Implemented a Mojo kernel that consolidates PCM→log-Mel spectrogram extraction and a 3 × 3 average convolution into a single DeviceContext.enqueue_function call, eliminating all host↔device transfers for the front-end and reducing data movement and memory overhead by roughly 50%. This not only accelerates inference but also confines raw audio (potentially sensitive PII) to GPU memory, easing compliance for privacy-critical workloads.

### Mojo Accelerants

`DeviceContext.enqueue_function`: one API to compile, launch, and synchronize a GPU kernel so no separate CUDA boilerplate.

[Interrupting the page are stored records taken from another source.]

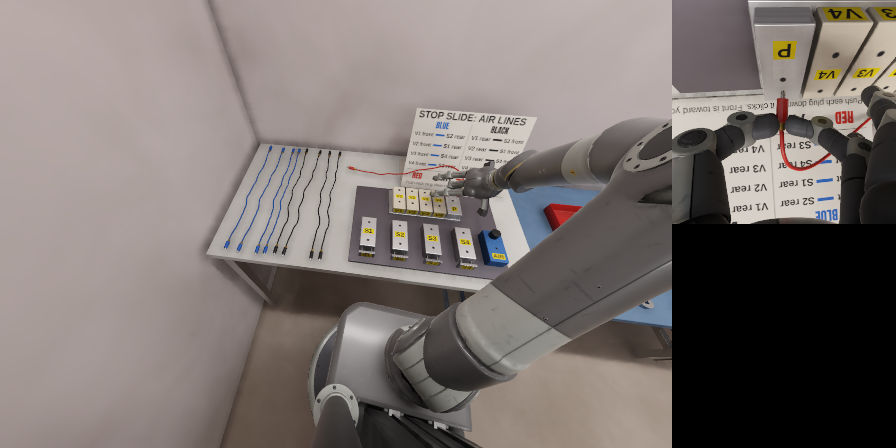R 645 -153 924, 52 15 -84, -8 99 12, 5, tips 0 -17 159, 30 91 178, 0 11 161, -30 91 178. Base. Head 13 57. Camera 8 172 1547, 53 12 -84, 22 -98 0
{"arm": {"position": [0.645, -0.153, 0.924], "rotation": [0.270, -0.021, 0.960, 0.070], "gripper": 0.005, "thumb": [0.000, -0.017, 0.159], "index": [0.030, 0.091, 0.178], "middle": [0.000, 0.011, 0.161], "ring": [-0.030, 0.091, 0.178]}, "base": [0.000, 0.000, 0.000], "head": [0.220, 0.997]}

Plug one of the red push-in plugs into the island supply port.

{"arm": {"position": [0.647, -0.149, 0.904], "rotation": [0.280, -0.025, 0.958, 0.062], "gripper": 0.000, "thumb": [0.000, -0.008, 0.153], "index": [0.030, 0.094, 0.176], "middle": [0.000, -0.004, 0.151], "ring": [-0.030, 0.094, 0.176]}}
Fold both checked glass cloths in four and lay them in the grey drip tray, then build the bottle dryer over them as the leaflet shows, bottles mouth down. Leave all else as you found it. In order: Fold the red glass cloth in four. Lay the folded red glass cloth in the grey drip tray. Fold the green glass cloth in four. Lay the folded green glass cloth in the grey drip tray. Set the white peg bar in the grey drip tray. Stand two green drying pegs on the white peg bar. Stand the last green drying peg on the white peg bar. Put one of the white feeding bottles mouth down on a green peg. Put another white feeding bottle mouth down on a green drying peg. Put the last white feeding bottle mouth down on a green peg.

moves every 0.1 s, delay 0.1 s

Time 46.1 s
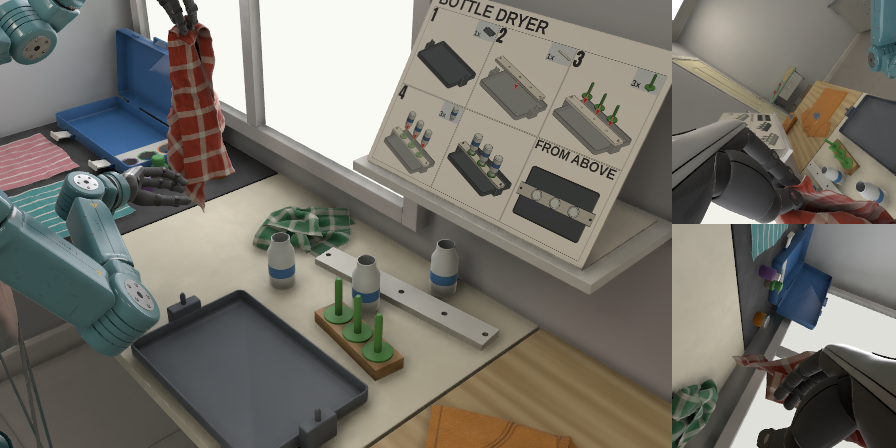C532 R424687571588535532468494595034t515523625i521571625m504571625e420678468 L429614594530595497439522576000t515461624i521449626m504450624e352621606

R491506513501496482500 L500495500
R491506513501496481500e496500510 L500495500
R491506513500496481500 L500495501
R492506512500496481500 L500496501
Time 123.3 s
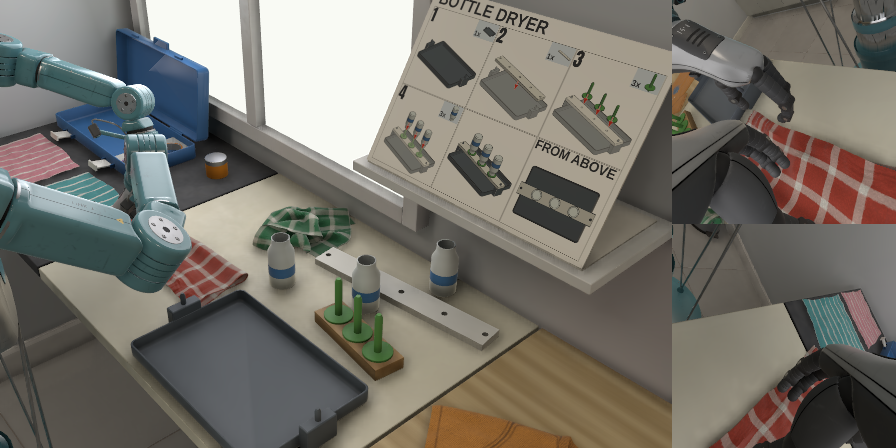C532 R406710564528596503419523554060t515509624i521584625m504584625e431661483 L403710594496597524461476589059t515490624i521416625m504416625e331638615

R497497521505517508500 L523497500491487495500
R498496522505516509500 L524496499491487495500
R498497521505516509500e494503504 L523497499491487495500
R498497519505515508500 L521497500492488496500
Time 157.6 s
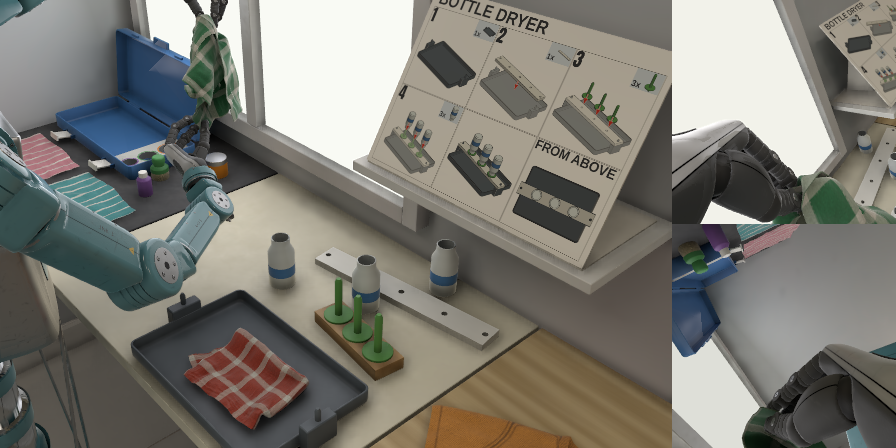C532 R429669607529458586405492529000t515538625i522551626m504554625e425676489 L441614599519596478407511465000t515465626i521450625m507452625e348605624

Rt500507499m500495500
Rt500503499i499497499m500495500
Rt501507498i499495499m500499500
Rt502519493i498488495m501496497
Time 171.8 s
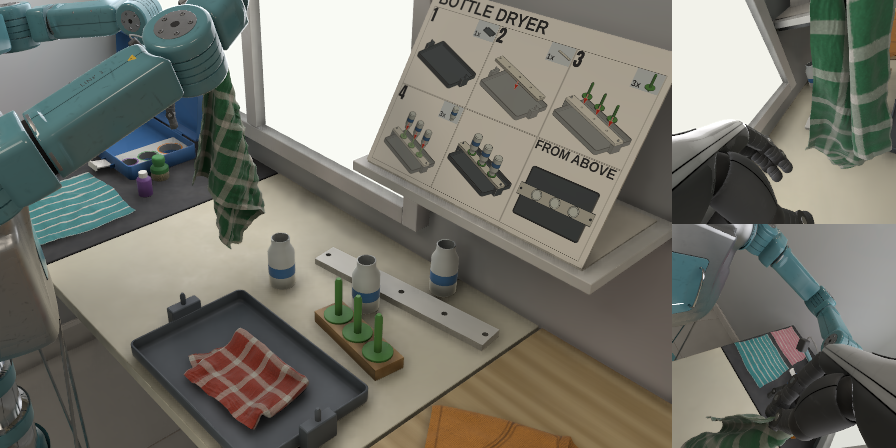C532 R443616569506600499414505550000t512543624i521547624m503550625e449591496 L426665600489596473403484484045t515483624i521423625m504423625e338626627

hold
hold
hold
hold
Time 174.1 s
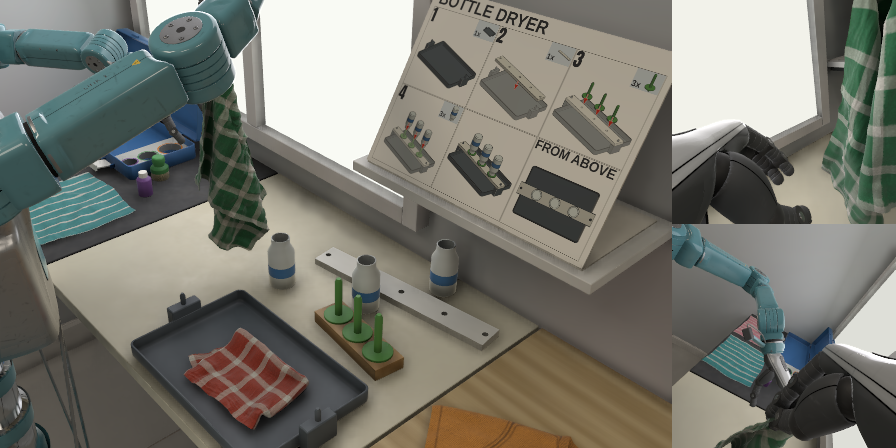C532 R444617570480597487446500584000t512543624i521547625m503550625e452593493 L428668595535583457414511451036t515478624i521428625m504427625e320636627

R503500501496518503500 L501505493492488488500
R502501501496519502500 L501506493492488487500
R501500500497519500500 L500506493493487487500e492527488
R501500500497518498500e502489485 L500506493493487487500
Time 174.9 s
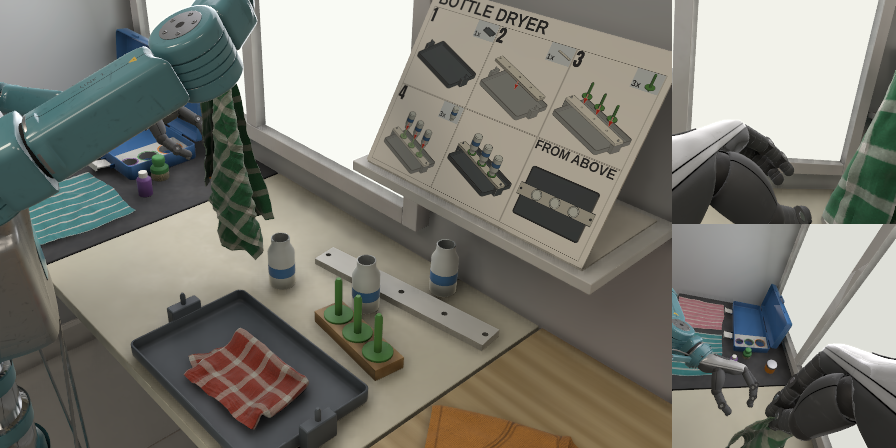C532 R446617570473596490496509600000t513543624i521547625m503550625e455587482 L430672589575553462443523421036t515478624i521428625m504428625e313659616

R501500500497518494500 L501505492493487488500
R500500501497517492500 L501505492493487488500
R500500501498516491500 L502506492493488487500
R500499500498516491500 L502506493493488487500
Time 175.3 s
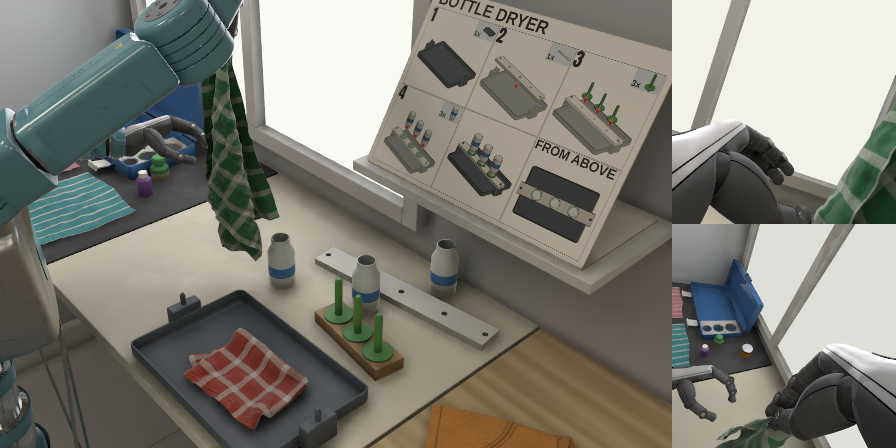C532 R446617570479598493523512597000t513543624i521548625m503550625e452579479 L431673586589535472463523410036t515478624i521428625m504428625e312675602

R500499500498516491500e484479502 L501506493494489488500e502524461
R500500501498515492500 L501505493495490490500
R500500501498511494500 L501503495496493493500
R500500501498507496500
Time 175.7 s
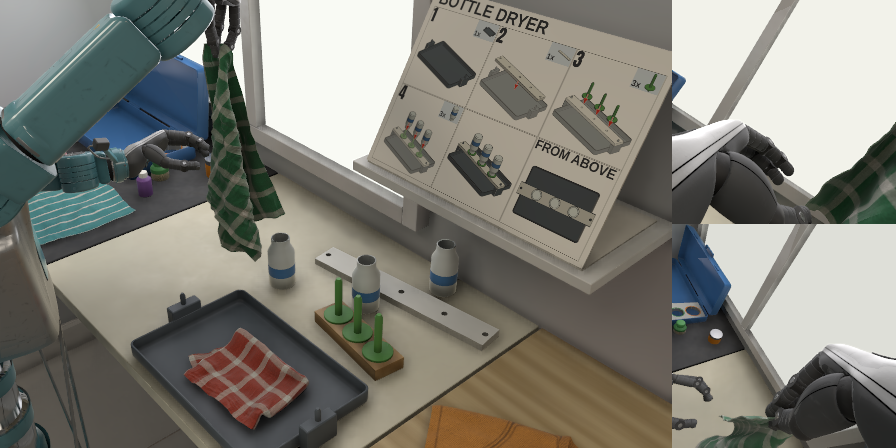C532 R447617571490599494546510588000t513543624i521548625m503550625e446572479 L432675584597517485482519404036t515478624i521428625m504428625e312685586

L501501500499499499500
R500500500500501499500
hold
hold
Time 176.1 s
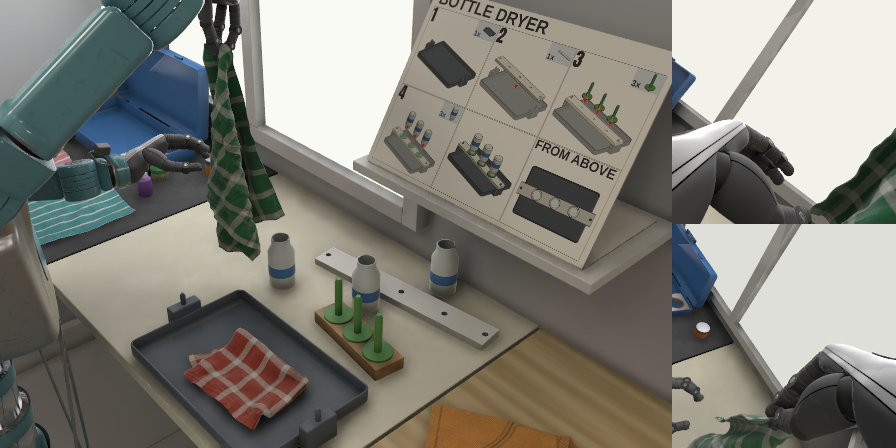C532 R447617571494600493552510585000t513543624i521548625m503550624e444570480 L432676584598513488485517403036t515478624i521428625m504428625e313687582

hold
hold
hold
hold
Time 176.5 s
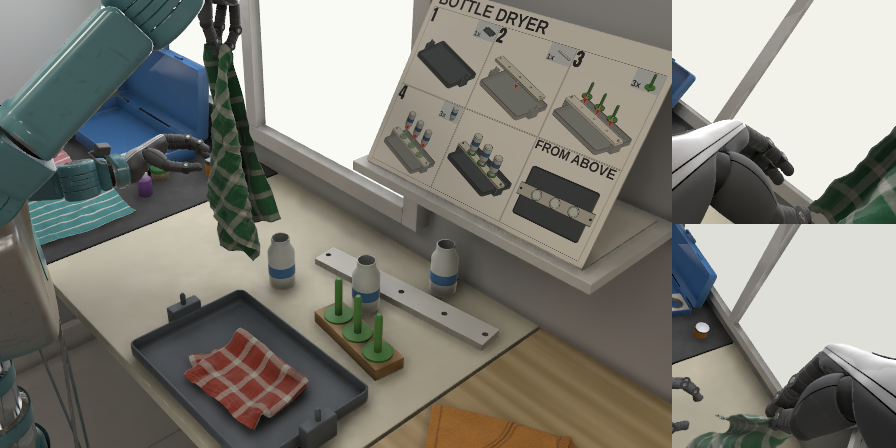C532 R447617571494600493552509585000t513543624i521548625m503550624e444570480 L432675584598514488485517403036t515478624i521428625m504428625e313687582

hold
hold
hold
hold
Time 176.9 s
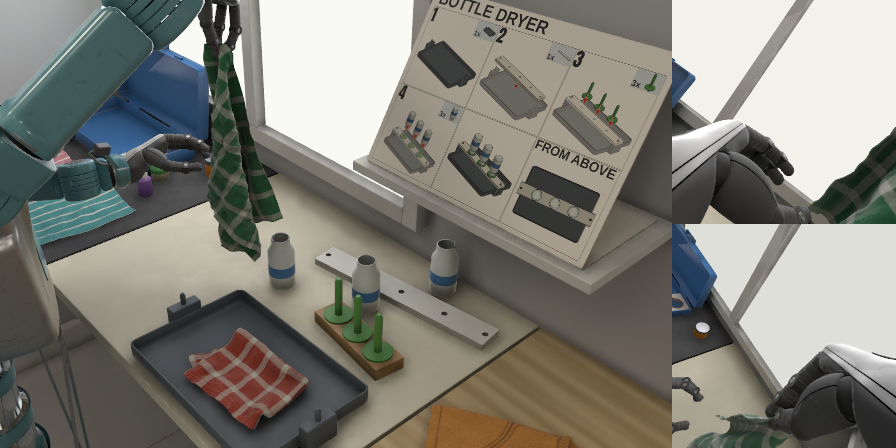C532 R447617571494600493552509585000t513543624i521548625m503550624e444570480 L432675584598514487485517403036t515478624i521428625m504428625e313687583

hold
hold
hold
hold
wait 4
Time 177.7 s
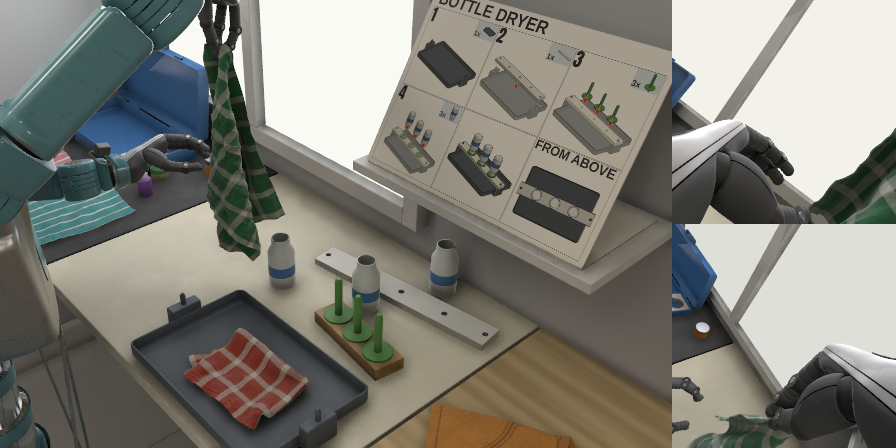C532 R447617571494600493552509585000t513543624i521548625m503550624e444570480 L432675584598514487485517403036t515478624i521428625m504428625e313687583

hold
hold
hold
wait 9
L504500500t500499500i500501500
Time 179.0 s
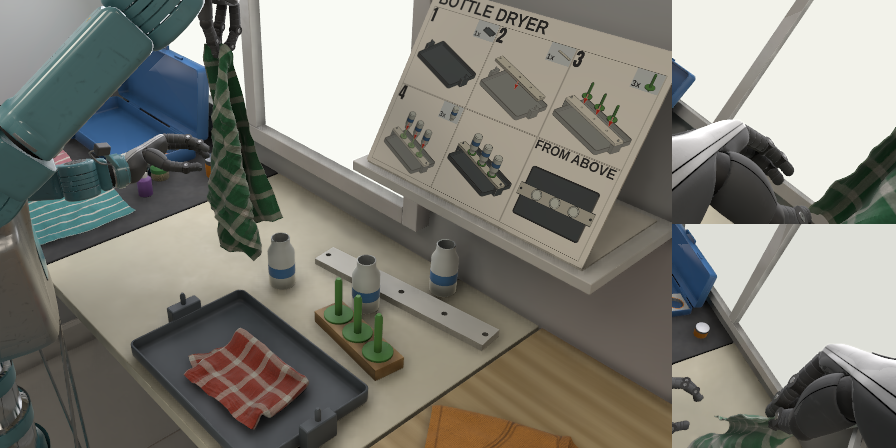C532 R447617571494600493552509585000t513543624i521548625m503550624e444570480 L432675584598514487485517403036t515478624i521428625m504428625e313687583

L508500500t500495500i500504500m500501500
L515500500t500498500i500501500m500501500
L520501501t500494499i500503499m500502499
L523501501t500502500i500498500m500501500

@compiler.register + ops.custom: the same Mojo code can be your MAX custom-op with just ten lines of Python glue.

InlineArray & UnsafePointer abstractions let you pass host buffers or device buffers with minimal fuss.

Cross-arch portability: the exact same Mojo source runs on NVIDIA, Apple Metal (once supported), or CPU fallbacks—no #ifdefs.

### Some Considerations

Recent changes to Mojo - such as the removal of the let keyword, updates to pointer syntax, and the relocation of FFT helpers out of the standard library - initially caused build failures. Additionally, the absence of a built-in forward FFT necessitated implementing a naïve DFT loop, resulting in significantly slower performance. Identifying the correct buffer-access method (InlineArray.unsafe_ptr() rather than unsafe_pointer()) required considerable troubleshooting, and obtaining accurate GPU-memory metrics via pynvml demanded deliberate warm-up routines and explicit synchronization across multiple kernel launches.

### Future Work

Next steps are to swap out the slow, CPU-only O(N²) DFT for a blazing-fast cuFFT (or even roll a RFFT wrapper), shift every calculation from Float64 down to Float32 to cut memory traffic in half and align with standard model precision, and finally package the whole thing as a MAX Graph custom op so folks can drop it straight into their production pipelines with zero fuss.